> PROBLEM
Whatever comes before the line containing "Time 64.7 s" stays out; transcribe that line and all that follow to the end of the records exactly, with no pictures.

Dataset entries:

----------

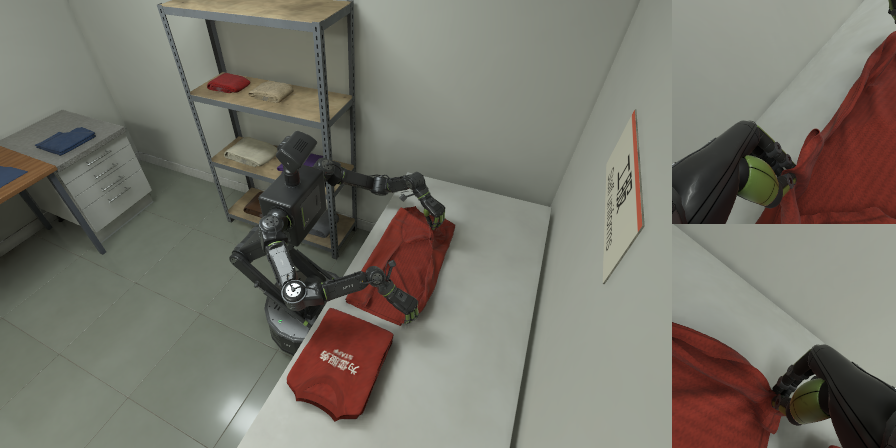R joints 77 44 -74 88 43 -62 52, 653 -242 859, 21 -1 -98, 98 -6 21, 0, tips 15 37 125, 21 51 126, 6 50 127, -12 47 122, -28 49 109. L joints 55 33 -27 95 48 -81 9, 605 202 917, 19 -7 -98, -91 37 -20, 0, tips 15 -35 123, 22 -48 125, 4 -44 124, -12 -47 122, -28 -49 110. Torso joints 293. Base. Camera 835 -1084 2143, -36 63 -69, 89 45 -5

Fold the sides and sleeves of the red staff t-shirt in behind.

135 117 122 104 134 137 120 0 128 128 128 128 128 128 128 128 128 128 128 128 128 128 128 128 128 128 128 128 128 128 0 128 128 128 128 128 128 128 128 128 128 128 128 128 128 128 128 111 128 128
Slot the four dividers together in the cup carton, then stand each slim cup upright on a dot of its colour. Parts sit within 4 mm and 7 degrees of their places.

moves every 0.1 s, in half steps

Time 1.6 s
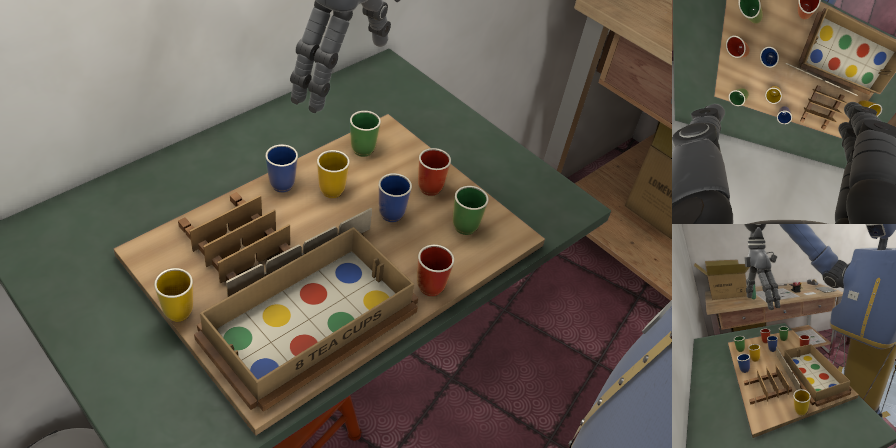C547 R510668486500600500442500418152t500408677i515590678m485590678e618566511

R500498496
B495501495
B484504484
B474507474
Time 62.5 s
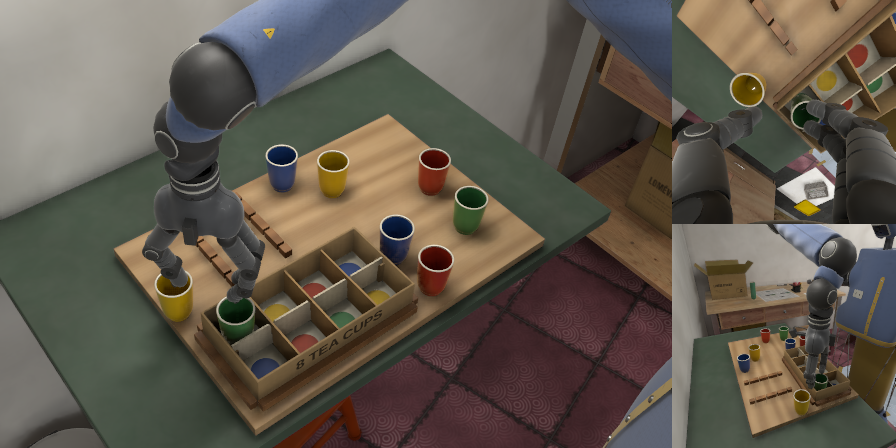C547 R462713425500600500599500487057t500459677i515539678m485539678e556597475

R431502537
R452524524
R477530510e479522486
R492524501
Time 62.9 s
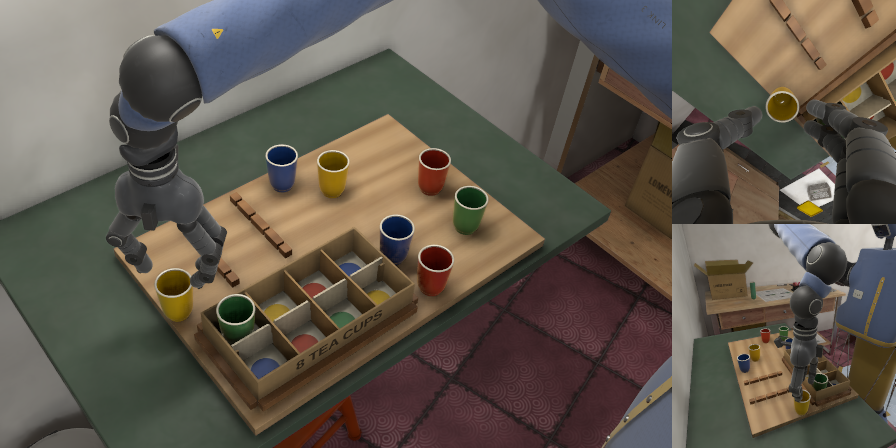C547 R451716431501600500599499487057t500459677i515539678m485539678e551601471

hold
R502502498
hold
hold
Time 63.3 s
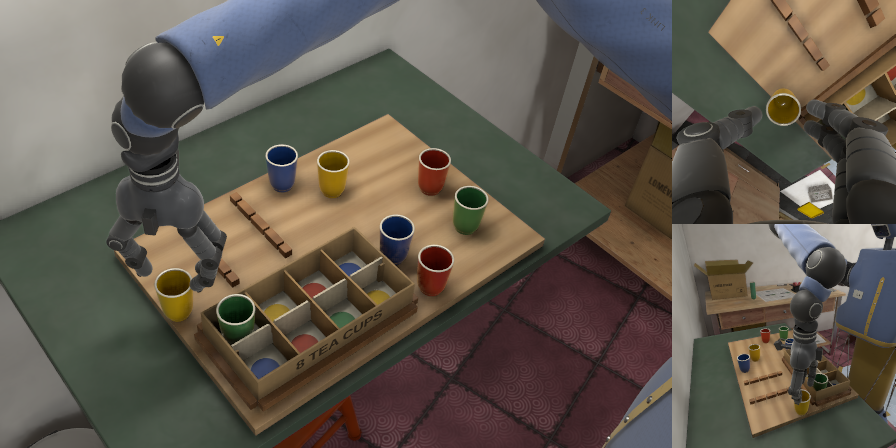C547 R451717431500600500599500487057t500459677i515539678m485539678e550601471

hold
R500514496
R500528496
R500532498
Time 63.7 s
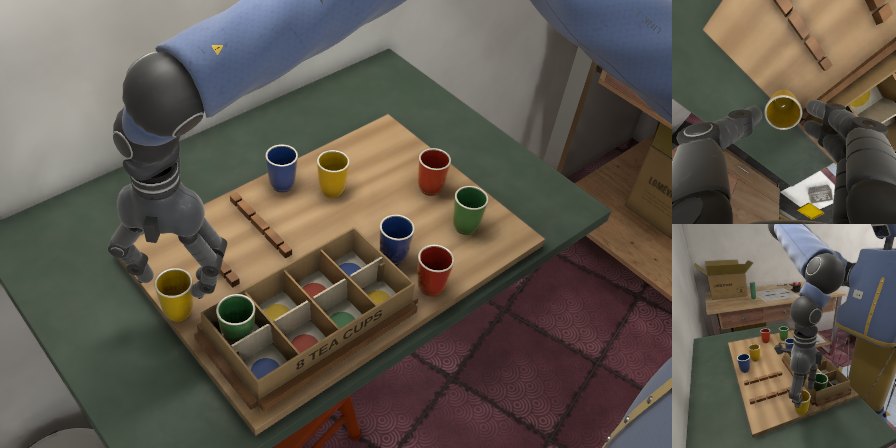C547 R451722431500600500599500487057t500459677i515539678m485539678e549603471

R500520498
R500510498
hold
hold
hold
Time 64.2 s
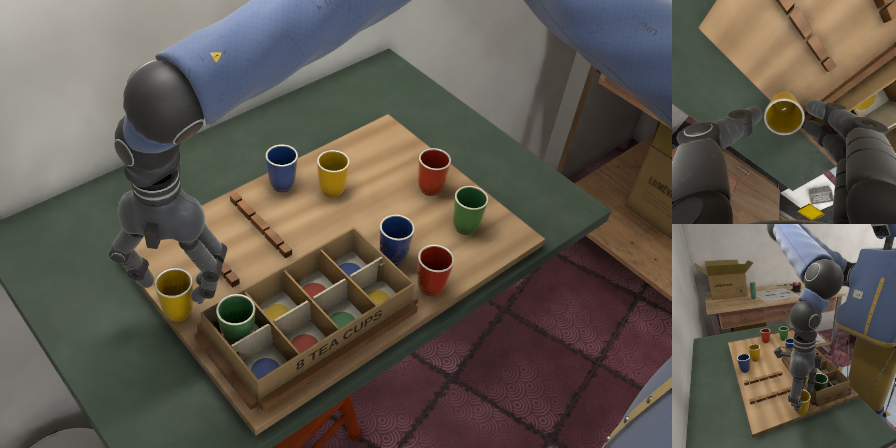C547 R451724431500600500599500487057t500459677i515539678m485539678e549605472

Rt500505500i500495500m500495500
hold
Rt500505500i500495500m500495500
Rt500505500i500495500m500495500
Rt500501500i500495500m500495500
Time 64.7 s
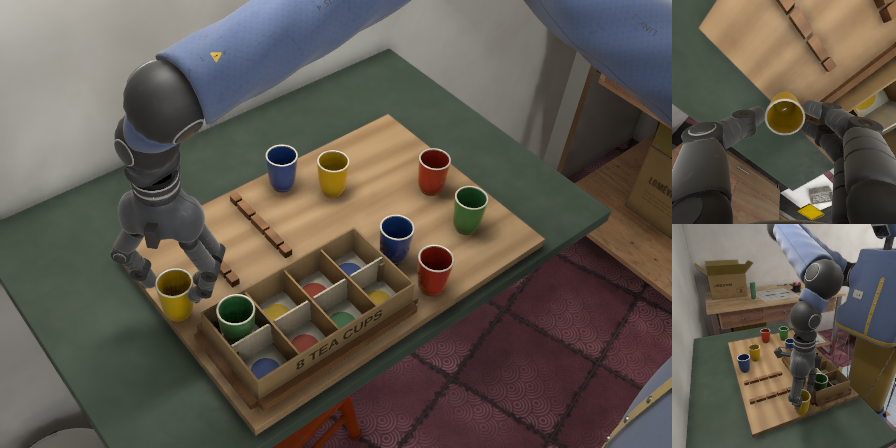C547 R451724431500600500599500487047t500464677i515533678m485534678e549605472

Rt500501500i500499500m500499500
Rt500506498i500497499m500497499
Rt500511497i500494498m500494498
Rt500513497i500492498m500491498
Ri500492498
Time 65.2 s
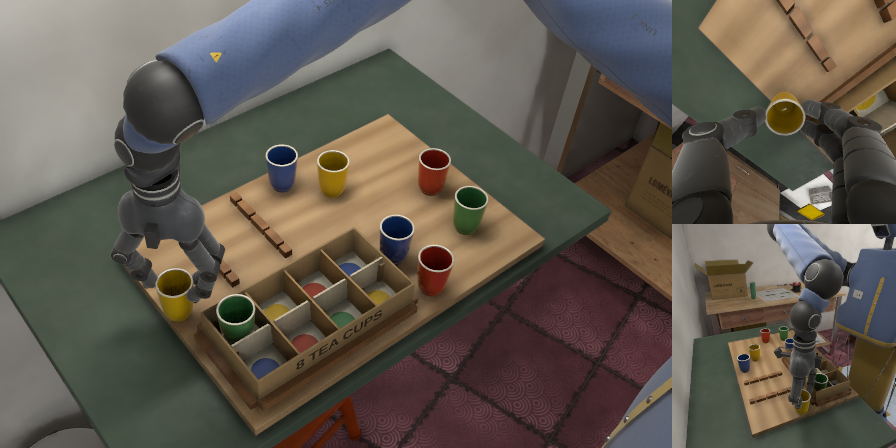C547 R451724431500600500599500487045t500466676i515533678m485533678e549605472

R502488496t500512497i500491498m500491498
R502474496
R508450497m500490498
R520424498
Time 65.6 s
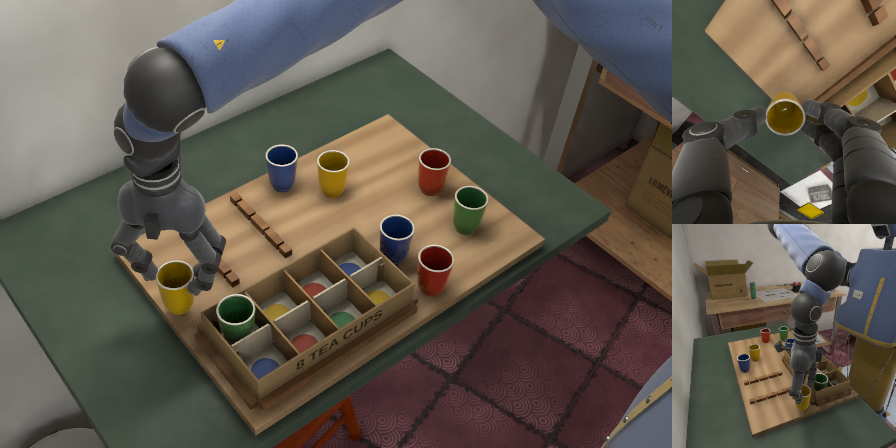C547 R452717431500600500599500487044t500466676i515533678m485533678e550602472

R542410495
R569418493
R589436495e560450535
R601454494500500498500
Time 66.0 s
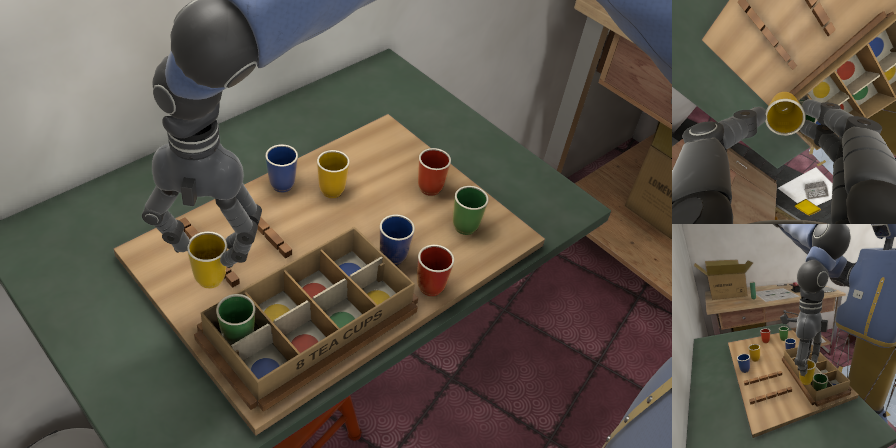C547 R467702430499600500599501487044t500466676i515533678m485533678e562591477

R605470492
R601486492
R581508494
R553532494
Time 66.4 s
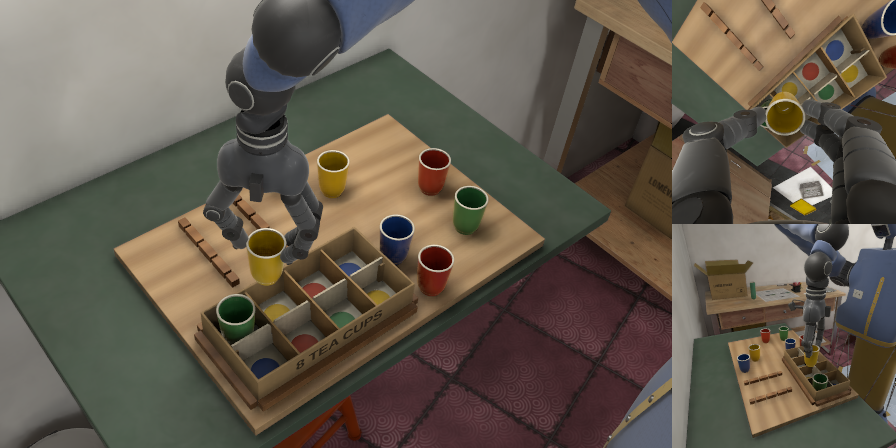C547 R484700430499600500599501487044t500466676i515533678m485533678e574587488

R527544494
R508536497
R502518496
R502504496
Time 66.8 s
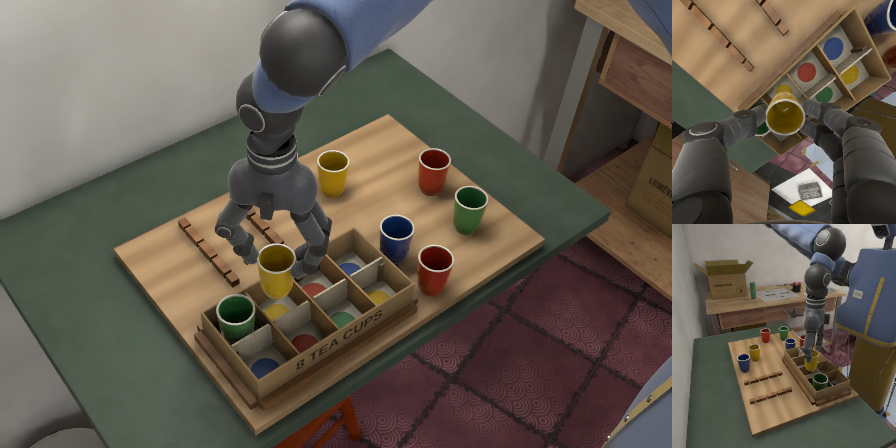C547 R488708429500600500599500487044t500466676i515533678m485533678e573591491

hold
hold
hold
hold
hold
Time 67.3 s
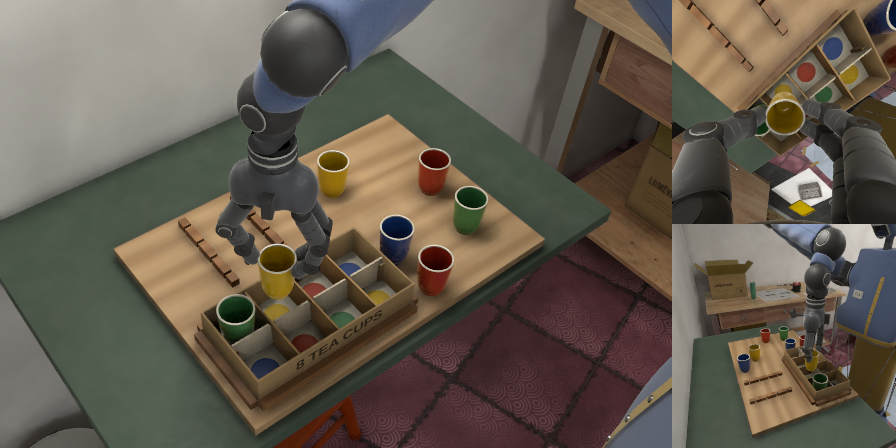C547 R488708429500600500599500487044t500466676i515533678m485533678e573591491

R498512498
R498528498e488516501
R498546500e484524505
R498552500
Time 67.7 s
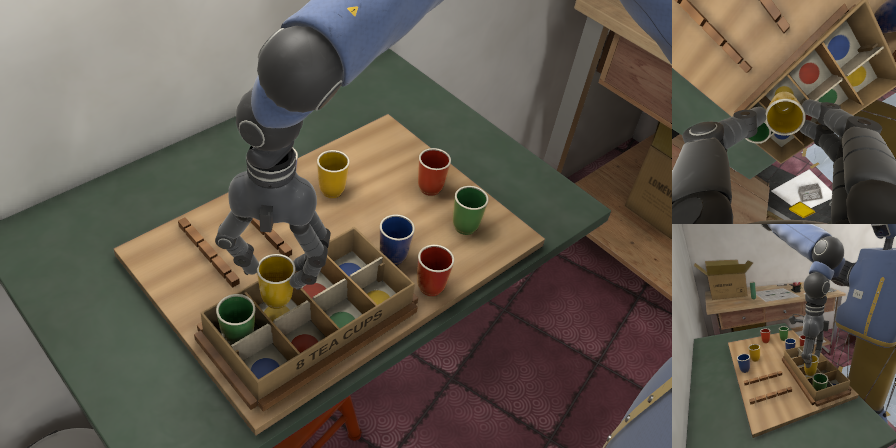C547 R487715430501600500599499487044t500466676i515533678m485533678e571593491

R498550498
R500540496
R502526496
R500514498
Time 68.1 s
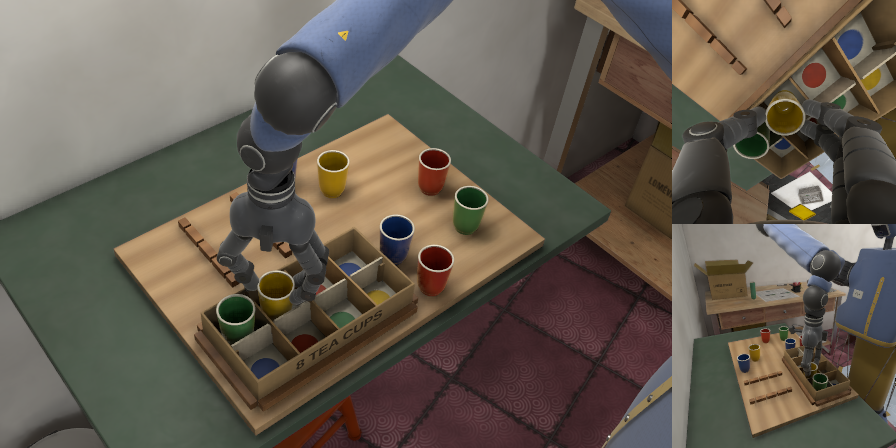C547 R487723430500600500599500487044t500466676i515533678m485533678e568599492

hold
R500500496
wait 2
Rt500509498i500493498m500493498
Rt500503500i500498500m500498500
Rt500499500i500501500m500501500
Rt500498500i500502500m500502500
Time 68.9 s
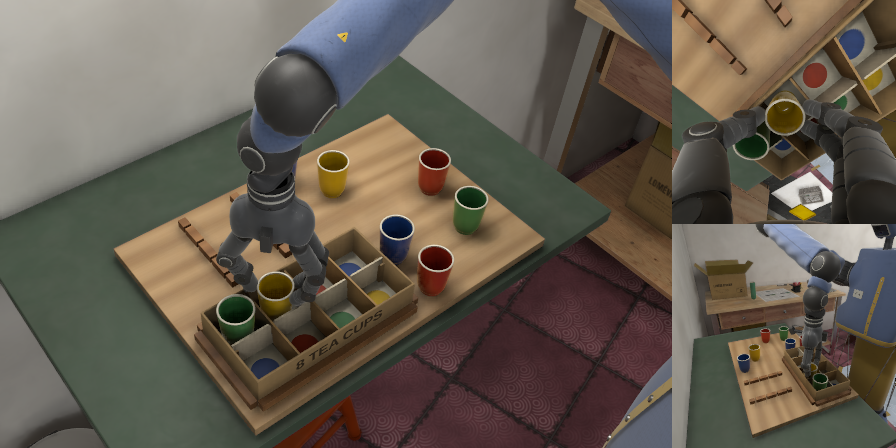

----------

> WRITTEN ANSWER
Time 64.7 s
C547 R451724431500600500599500487047t500464677i515533678m485534678e549605472

Rt500501500i500499500m500499500
Rt500506498i500497499m500497499
Rt500511497i500494498m500494498
Rt500513497i500492498m500491498
Ri500492498
Time 65.2 s
C547 R451724431500600500599500487045t500466676i515533678m485533678e549605472

R502488496t500512497i500491498m500491498
R502474496
R508450497m500490498
R520424498
Time 65.6 s
C547 R452717431500600500599500487044t500466676i515533678m485533678e550602472

R542410495
R569418493
R589436495e560450535
R601454494500500498500
Time 66.0 s
C547 R467702430499600500599501487044t500466676i515533678m485533678e562591477

R605470492
R601486492
R581508494
R553532494
Time 66.4 s
C547 R484700430499600500599501487044t500466676i515533678m485533678e574587488

R527544494
R508536497
R502518496
R502504496
Time 66.8 s
C547 R488708429500600500599500487044t500466676i515533678m485533678e573591491

hold
hold
hold
hold
hold
Time 67.3 s
C547 R488708429500600500599500487044t500466676i515533678m485533678e573591491

R498512498
R498528498e488516501
R498546500e484524505
R498552500
Time 67.7 s
C547 R487715430501600500599499487044t500466676i515533678m485533678e571593491

R498550498
R500540496
R502526496
R500514498
Time 68.1 s
C547 R487723430500600500599500487044t500466676i515533678m485533678e568599492

hold
R500500496
wait 2
Rt500509498i500493498m500493498
Rt500503500i500498500m500498500
Rt500499500i500501500m500501500
Rt500498500i500502500m500502500
Time 68.9 s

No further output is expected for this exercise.